Expulsion of religious congregations from France under the 1901 Associations Law

The expulsion of religious congregations from France in the early 20th century was the second major wave of such expulsions, resulting from the Law of 1 July 1901 on associations. This law subjected religious congregations to an exceptional regulatory framework outlined in its Title III.
These expulsions were primarily driven by Émile Combes, President of the Council of Ministers.
== Contested religious congregations ==
At the end of the 19th century, under the Third Republic, the term "congregations" referred to religious congregations—associations of monks and nuns who had taken religious vows and pursued specific missions.

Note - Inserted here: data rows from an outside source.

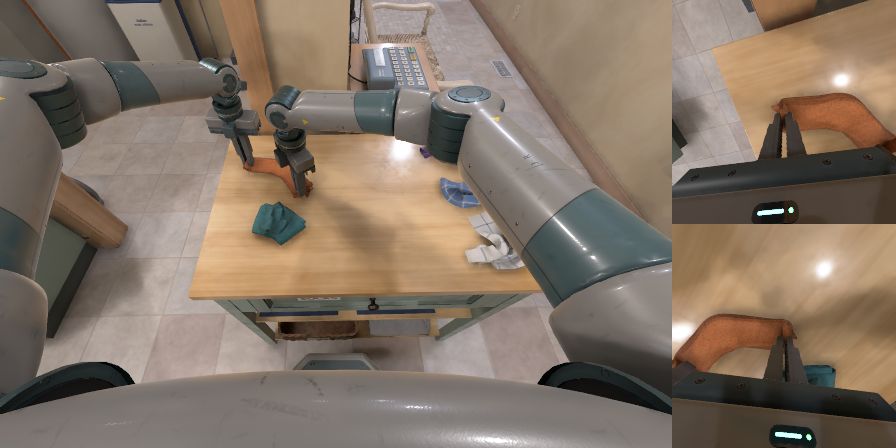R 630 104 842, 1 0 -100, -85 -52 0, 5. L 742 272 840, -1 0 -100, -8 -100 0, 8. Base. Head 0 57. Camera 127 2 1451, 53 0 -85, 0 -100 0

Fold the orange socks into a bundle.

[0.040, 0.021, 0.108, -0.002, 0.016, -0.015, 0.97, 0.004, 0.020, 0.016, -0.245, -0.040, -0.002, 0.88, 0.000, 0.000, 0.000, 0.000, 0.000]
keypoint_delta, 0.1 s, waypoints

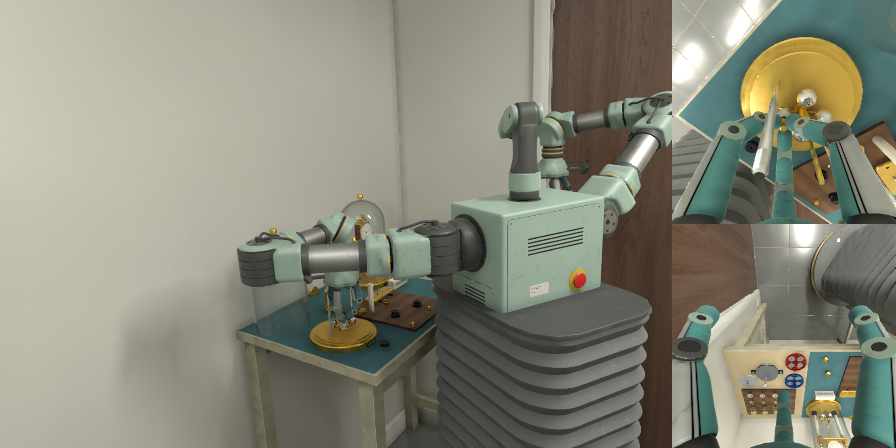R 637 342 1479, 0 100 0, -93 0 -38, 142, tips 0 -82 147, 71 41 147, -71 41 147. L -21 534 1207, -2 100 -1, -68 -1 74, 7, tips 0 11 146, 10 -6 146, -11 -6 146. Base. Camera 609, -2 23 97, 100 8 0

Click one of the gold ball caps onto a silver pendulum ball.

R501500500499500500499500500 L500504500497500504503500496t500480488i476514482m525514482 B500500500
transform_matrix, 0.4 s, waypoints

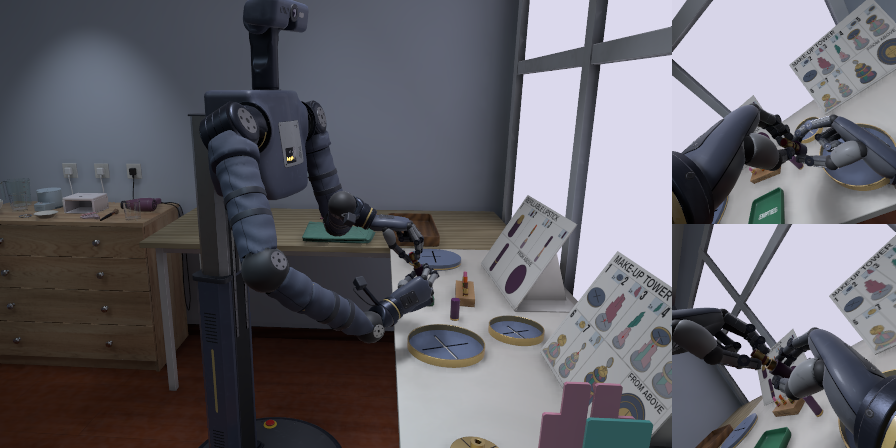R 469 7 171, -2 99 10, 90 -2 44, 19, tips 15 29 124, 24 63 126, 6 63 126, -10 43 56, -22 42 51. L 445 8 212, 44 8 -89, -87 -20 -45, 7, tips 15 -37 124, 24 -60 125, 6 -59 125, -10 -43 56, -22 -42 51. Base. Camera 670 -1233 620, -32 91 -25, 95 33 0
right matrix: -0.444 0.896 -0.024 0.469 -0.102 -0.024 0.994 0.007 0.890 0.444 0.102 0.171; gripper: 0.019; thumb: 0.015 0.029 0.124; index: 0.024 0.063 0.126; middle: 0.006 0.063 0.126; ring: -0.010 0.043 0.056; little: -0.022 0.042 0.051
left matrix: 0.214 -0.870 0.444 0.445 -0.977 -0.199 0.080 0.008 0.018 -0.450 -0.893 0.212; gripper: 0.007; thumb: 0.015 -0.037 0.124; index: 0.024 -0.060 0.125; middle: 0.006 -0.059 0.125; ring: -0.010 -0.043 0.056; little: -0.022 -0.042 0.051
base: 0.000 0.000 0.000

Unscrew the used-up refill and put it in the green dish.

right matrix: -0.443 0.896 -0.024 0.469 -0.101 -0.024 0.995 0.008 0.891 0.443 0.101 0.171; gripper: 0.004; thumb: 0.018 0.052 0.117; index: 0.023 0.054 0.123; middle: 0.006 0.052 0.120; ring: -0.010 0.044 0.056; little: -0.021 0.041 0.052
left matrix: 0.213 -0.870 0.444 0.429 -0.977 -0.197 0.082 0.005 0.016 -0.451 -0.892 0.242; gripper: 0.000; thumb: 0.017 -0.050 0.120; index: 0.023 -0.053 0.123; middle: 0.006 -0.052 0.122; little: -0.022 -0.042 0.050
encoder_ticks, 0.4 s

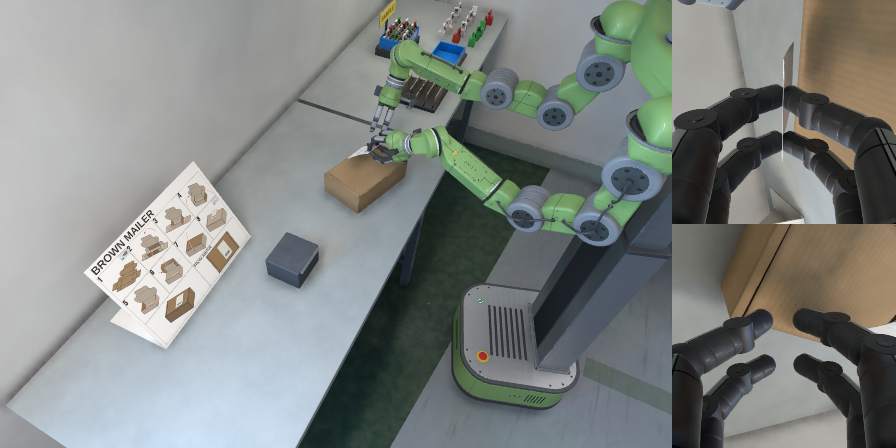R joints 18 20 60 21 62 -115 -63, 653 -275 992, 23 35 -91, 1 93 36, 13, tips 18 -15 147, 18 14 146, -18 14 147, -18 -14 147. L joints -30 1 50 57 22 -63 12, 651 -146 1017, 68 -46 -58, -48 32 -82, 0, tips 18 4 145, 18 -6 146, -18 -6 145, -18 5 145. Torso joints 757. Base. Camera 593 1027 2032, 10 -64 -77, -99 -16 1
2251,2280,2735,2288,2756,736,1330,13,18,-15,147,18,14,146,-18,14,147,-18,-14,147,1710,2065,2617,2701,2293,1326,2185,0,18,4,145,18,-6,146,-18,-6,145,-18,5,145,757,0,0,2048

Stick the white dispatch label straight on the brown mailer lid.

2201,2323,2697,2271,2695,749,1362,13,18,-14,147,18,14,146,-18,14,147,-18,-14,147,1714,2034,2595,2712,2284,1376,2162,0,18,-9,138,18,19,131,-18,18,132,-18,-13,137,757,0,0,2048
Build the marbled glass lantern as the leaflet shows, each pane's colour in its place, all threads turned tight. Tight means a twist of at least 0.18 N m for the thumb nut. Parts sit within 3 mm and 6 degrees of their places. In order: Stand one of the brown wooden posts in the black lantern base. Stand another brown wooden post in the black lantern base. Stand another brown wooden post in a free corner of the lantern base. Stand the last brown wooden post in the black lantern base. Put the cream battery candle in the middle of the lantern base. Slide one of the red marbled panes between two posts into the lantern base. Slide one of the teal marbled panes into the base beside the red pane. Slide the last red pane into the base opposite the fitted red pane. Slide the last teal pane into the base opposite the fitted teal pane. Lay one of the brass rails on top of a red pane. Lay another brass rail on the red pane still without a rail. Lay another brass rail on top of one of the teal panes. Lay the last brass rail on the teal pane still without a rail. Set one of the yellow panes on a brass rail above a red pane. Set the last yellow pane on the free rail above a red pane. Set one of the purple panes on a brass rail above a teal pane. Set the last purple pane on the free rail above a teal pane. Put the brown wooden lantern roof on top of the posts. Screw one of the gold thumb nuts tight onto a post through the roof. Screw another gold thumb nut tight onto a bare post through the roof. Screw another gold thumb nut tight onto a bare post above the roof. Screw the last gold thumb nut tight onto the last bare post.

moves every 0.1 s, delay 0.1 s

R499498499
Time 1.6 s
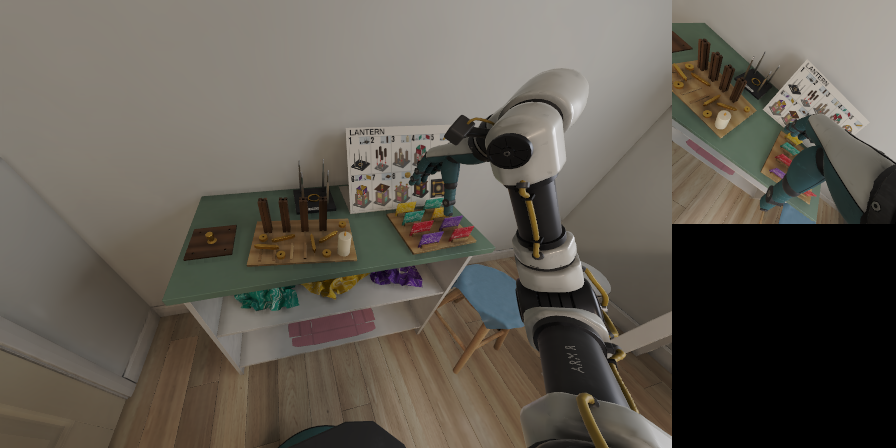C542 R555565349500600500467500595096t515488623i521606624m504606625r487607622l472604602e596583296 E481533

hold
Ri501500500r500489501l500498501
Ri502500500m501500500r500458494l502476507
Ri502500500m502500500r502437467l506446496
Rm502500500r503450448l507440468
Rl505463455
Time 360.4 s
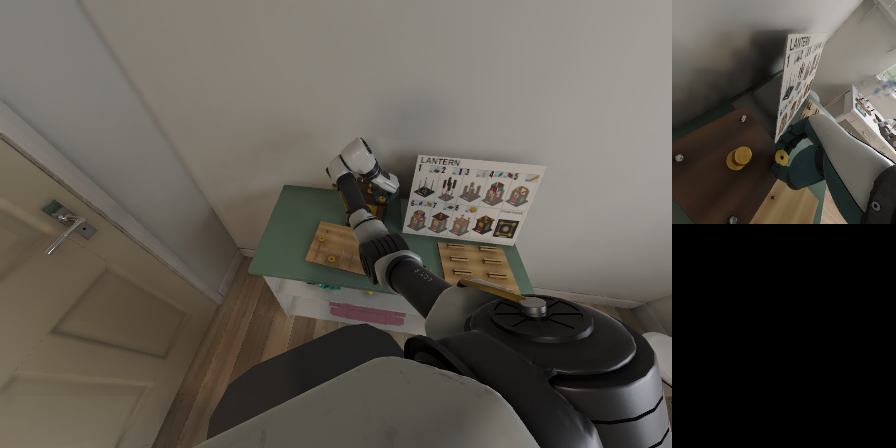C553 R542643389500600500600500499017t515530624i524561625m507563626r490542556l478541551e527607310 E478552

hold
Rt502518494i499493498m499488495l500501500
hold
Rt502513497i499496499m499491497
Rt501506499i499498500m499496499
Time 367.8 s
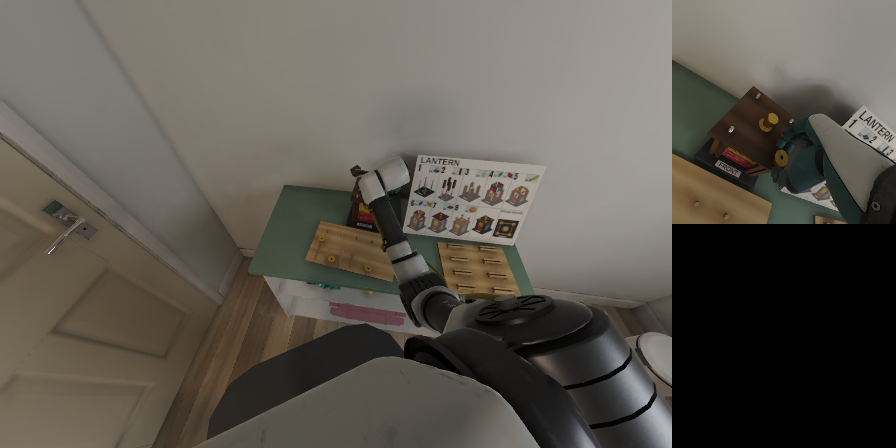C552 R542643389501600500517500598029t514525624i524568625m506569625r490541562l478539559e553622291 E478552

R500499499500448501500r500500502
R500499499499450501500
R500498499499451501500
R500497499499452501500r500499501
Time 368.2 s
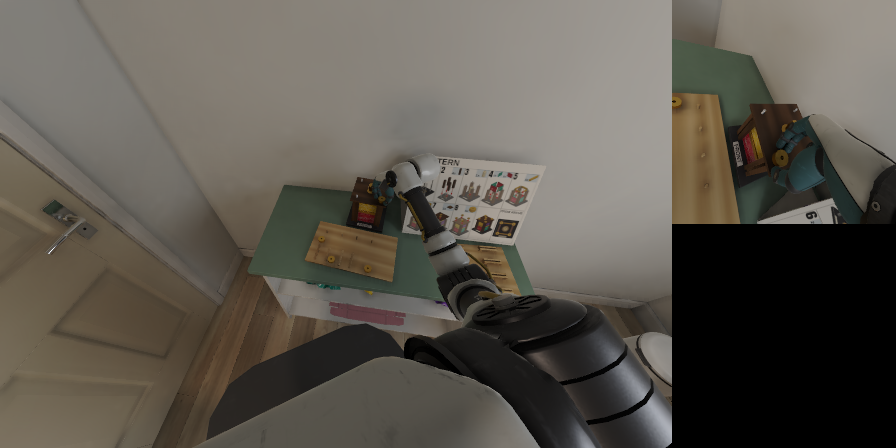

One of their most controversial roles, particularly among anticlerical republicans, was providing education in private religious schools staffed by religious personnel.
The decrees of 1880, enacted and enforced by republicans such as Jules Ferry, aimed to expel religious congregations but failed to fully resolve the issue. As historian Jean Sévillia notes:
No measures were taken against nuns, and male congregations quickly reconstituted themselves. Many exiled communities discreetly returned in the following years, often with the tacit approval of governments under the "new spirit" policy.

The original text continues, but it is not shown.